I've just come back from a fabulous few days in Switzerland, and got to spend time with my family over Christmas. This is Dermot and I in Zurich about to have a very very good hot chocolate. And we fly off to Reykjavic today for New Year's Eve, hoping to also see the Northern Lights. Dermot has seen them sailing, and I've always been incredibly jealous. So I'm keeping my fingers and toes crossed that the odds are in my favour.
This time last year I was wallowing in misery, reflecting on the results from my mastectomy - namely that my breast cancer had spread to my lymph nodes during chemo, and that the tumour was much, much larger than we initially thought.
A year has passed, and it's been quite a year. I've made new friends, lost dear friends, and have lost count of the number of times I've spoken about my experience of having breast cancer as a breast surgeon. But now I'm starting to feel something different. I'm feeling angry. And this is new for me. Especially as those who know me well will know that I NEVER get angry, and will do anything I can to avoid confrontation.
The waiting game
Why am I angry? I'm angry that my life is still on hold, 18 months after I was diagnosed. I'm still waiting to go back to work. Now this is complex, seeing as I'm a breast surgeon, and I need to be re-skilled in a stress-free environment over a period of several months before I'll be mentally and physically ready to go back to work in Ipswich. Patient safety and my own safety are paramount. My own hospital has been fantastic at taking guidance and making sure that my return to work is as smooth as possible, but when several different organsiations are involved in coordinating this, it can take 2 weeks for two people just to have a conversation about planning a meeting. I was officially fit to return to work in September, but it now looks like February at the earliest.
Why am I so grumpy about all this extra time off? Surely I should be making the most of it? Well in the beginning, when I was recovering from radiotherapy and was still exhausted, it was nice. But now my brain has woken up (after chemo and the menopause) and I'm bored out of my mind. Not being at work means I have no social interaction during the day when my husband is at work. I used to love talking to all my colleagues and of course, talking to patients. Now, I often end up food shopping every day just so I have something to do and someone to talk to. I do meet up with friends regularly to walk the dogs and eat tea and cake, but there are still a lot of hours left in the day to fill.
When you're used to being a consultant surgeon and suddenly find yourself spending a year and a half being a glorified housewife (without children to look after) it is very hard to entertain yourself, and it's also hard to accept that you no longer have a role. I don't help people anymore. I don't look after people anymore. I feel I've lost my purpose in life. And there is a limit to the amount of knitting / quilting / tidying / cleaning you can do without going crazy!
I did finally finish this hand-stitched quilt though, which has taken me 2 years, so it's not all bad.
This is part of the reason why I signed up to do a half ironman (or aluminium-man, for all you chemistry geeks) in July, so the training would help occupy my days.
Will things get better?
I'm also waiting to see if my shoulder stiffness will improve. I've been left with intermittent recurrent cording and a decreased range of movement following my surgery. I see an amazing physio, Bob Grainger at PhysioFixx, twice a month who sticks his thumbs in my pectoral muscle and shoulder girdle - which I like to call silent screaming, and we are slowly getting there, but it really is slow progress.

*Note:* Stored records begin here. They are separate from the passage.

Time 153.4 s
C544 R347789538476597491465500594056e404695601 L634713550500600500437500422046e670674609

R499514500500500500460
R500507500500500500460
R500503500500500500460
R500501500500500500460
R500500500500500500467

I'm also waiting to see how much more of an effect radiotherapy will have on my implant. I've developed a capsule. This is normal, and quite common, but there are different grades of a capsule. Mine is quite bad. I don't mind the physical appearance (visible rippling and very thin skin), but it's the pain that makes it hard to cope with. I get spasms that make me swear out loud, and often have to apologise to the person I'm sat next to, and then realise that I'm groping my fake boob in public to ease the spasm - god knows what they think of me.
Will things get worse?
Another thing I'm waiting for is to find out whether my cancer will come back. Now, this may seem odd, and I hope that it never does. But that thought is always in the back of my mind. I've lost several twitter friends this year to metastatic breast cancer, and every month that passes by is a bonus.
Cheer up, it might never happen
This is what I need to keep telling myself, and it's at times like this when I really do need my Jar of Joy! Mine is full to bursting at the moment, and I can't wait to read all the cards in January and to start afresh. Good things happen all the time, we just need to be aware of them and acknowledge and appreciate the people in our lives.
So I'm hoping that 2017 is even better than 2016 for you all, and let's see where it takes us.